Sadly, we were unable to take up the offer of blog reader Florian due to a mix up with his e-mail address - get in touch Florian and we'll make sure you at least get a Fletch and Ricco T-shirt.

Joachim had been in contact with us a number of times since our chance meeting on the train to Gelsenkirchen for England's ill-fated quarter-final, and he wanted us to come and have a drink and something to eat with him and his family in his home town.

He even had a couple of gift-wrapped presents for Fletch and myself - a baseball cap in the colours of his favourite team Borussia Dortmund and one commemorating that match against Portugal.

So our last evening was spent in good company, eating great food and with a good beer - although here in Cologne the measures are miniscule - the perfect way to say auf wiedersehen.

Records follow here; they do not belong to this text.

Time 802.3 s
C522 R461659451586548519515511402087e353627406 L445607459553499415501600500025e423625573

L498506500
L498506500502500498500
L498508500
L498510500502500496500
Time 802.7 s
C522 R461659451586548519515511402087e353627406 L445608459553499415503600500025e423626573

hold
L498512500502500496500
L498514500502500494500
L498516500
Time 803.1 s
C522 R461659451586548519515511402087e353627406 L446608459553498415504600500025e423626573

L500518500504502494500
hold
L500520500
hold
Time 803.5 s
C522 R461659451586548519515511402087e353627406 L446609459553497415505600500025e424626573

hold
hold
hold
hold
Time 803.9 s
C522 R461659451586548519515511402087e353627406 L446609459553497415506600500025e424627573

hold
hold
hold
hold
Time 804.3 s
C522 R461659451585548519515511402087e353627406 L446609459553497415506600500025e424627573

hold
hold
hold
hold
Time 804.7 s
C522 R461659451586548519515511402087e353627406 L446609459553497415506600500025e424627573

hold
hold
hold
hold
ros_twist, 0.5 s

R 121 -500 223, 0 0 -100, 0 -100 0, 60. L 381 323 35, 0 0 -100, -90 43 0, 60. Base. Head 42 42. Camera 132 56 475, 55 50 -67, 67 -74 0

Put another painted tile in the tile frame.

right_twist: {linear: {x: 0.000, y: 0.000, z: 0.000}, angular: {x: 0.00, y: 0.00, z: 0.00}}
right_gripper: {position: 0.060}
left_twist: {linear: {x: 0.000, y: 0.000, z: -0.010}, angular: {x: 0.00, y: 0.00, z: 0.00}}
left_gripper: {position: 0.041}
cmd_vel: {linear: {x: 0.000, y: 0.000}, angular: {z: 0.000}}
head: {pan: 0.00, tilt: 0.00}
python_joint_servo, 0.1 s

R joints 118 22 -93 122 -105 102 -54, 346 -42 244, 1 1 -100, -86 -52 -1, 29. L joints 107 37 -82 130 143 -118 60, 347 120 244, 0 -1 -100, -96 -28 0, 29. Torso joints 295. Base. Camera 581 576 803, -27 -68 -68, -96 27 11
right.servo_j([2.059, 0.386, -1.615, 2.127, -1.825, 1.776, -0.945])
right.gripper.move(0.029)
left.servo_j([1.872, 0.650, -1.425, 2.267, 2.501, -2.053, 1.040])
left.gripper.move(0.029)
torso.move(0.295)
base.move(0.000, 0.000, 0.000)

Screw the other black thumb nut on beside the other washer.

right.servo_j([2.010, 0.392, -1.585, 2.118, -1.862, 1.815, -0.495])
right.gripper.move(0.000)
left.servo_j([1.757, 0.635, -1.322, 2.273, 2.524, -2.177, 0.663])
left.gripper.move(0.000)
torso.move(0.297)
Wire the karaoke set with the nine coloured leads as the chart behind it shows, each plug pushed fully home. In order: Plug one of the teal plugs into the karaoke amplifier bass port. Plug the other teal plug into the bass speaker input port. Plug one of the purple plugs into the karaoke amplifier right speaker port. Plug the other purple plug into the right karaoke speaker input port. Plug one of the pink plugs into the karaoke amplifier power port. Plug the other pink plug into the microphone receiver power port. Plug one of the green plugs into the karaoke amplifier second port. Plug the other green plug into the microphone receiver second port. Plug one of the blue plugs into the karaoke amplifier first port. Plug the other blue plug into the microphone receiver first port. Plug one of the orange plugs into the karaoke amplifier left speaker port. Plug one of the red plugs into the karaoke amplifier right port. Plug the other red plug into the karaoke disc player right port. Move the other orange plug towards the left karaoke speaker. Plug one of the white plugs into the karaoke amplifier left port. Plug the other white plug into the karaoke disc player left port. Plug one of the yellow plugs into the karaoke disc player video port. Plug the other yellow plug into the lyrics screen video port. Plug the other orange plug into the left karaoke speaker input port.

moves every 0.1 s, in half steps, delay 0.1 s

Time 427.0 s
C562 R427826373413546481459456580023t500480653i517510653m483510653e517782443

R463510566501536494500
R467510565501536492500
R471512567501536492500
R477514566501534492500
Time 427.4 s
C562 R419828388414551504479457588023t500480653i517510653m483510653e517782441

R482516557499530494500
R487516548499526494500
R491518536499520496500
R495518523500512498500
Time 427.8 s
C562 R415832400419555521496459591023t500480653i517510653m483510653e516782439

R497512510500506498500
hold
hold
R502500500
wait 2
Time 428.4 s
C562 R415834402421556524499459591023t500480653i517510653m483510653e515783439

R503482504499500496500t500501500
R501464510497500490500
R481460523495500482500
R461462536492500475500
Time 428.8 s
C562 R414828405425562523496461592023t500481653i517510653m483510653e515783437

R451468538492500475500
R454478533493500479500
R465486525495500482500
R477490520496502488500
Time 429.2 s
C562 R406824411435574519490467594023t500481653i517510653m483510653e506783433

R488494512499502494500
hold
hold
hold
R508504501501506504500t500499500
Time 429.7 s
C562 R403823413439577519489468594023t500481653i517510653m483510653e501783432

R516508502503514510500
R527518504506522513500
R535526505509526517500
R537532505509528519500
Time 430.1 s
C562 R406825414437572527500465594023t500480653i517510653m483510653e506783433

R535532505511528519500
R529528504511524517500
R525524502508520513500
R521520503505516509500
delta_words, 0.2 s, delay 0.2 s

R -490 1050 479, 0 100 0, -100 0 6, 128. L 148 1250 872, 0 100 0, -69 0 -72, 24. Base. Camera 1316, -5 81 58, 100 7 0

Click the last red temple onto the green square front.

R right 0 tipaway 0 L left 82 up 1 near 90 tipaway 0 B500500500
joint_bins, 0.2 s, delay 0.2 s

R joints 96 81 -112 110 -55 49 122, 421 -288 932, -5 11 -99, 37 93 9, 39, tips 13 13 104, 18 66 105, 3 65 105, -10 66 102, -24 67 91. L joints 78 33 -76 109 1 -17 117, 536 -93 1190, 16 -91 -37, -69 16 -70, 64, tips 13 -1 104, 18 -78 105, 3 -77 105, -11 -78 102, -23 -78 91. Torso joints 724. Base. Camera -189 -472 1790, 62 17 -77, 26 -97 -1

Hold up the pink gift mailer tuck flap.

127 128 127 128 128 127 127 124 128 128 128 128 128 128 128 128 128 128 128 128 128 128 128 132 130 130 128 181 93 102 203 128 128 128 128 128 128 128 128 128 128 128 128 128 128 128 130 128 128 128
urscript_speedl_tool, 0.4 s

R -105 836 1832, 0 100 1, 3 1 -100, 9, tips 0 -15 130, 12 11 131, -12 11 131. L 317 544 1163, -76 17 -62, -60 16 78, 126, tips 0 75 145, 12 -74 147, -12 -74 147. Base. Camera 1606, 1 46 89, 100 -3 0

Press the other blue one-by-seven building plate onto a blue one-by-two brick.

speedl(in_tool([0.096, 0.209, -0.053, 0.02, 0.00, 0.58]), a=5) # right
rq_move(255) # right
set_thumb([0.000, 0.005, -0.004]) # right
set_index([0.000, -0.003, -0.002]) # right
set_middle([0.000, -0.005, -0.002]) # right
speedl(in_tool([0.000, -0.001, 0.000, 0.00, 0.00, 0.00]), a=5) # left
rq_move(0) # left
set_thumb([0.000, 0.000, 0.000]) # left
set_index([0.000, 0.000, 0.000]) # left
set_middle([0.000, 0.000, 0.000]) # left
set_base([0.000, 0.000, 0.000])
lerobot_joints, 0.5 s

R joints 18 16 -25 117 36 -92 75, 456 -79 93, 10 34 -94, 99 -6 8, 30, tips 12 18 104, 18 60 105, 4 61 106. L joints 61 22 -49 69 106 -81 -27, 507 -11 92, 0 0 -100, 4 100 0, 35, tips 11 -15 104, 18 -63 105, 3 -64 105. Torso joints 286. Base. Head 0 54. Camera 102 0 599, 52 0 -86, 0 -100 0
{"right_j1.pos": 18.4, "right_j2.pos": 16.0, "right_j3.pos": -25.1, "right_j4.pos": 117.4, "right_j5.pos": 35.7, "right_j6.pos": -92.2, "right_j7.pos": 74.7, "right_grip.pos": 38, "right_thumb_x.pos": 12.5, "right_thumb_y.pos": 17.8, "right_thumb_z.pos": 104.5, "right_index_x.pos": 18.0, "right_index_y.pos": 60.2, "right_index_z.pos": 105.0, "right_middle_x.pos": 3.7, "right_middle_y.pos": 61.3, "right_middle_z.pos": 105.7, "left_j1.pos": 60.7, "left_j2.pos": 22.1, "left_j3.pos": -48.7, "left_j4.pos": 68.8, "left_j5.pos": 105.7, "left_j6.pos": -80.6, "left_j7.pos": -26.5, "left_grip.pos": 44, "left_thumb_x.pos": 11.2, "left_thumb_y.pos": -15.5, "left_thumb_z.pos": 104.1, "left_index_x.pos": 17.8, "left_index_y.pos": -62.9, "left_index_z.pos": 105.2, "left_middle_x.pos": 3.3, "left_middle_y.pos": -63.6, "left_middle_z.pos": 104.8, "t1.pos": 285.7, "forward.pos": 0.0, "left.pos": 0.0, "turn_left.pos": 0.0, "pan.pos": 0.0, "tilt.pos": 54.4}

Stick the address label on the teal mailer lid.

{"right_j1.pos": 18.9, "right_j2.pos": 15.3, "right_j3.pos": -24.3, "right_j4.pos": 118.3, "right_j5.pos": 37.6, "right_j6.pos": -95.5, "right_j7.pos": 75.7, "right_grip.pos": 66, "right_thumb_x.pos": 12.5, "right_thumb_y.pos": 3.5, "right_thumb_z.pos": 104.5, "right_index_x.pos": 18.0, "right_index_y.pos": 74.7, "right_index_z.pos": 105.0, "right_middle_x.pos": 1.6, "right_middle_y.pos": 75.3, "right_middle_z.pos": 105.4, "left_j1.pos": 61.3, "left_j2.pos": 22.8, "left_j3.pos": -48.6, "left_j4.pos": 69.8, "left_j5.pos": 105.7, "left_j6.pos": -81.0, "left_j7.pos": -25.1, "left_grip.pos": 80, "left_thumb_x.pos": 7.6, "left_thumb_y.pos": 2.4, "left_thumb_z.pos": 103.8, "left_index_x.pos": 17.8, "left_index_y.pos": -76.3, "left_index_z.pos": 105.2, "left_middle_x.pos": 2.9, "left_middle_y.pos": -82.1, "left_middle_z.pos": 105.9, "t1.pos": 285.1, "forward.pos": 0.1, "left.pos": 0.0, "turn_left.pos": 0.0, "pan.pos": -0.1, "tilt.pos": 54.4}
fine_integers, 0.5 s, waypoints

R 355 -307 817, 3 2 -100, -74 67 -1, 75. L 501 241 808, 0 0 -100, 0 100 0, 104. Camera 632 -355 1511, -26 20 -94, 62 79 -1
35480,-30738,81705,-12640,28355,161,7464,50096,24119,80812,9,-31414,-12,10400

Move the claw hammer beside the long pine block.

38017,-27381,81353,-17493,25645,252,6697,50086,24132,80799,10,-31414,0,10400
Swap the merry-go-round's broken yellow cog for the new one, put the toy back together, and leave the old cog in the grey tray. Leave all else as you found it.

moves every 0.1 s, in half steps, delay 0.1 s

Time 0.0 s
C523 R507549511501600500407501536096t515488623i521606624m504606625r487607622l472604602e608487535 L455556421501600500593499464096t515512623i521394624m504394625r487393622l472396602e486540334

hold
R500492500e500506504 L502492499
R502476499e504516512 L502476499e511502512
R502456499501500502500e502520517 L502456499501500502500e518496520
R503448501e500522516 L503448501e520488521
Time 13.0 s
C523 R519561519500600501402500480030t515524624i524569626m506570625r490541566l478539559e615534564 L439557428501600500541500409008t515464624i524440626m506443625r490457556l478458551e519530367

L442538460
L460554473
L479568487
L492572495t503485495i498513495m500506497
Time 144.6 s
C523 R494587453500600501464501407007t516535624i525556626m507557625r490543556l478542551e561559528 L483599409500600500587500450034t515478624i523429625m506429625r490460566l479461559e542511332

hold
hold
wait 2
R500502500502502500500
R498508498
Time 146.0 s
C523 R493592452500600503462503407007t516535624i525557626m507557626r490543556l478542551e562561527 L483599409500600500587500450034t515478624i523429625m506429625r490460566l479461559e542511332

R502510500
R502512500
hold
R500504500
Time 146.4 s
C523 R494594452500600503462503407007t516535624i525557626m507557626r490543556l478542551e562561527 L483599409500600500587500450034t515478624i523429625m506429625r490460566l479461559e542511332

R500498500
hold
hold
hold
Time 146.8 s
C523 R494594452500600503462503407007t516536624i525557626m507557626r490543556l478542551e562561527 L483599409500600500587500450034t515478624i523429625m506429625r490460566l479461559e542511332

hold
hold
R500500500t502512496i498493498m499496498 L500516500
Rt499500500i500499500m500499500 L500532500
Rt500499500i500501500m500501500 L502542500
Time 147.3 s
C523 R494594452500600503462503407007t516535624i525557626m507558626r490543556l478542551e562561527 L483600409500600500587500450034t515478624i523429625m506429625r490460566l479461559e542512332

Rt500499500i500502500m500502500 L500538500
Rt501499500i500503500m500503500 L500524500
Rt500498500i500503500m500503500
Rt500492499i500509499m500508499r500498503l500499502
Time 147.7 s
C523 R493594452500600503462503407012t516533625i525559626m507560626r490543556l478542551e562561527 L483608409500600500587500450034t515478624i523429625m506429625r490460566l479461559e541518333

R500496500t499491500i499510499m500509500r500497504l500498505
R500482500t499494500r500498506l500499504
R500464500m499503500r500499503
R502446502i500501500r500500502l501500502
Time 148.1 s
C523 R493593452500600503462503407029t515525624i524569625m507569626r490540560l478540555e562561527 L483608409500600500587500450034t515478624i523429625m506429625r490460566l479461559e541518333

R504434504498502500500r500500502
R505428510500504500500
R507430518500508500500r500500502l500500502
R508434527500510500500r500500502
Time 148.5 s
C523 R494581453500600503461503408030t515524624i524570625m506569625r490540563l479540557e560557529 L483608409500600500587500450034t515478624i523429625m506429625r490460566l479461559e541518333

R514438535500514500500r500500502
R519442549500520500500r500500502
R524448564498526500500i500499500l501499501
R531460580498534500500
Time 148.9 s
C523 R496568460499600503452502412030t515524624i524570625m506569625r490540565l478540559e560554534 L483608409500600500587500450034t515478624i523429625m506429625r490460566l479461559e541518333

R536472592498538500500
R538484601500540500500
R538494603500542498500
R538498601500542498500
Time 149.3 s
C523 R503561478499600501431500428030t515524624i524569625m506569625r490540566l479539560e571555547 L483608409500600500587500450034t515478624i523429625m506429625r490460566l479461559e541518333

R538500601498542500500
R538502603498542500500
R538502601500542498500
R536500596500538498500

I've also got to say thanks for all the very nice comments people have left on our last few entries - especially that from your friends around the world - you're all too kind.

We've got several stops earmarked on the way to Calais - I'll admit they mostly involve the purchase of alcohol - where we hope to get on a ferry ahead of schedule, the lure of my wife and my own bed are very strong after five weeks in a confined space with a sports journalist.

But keep reading, there are still about 600km to go on this trip and anything could go wrong - please no!

In the meantime make sure you check out some photos from our final days in Berlin on our Flickr page.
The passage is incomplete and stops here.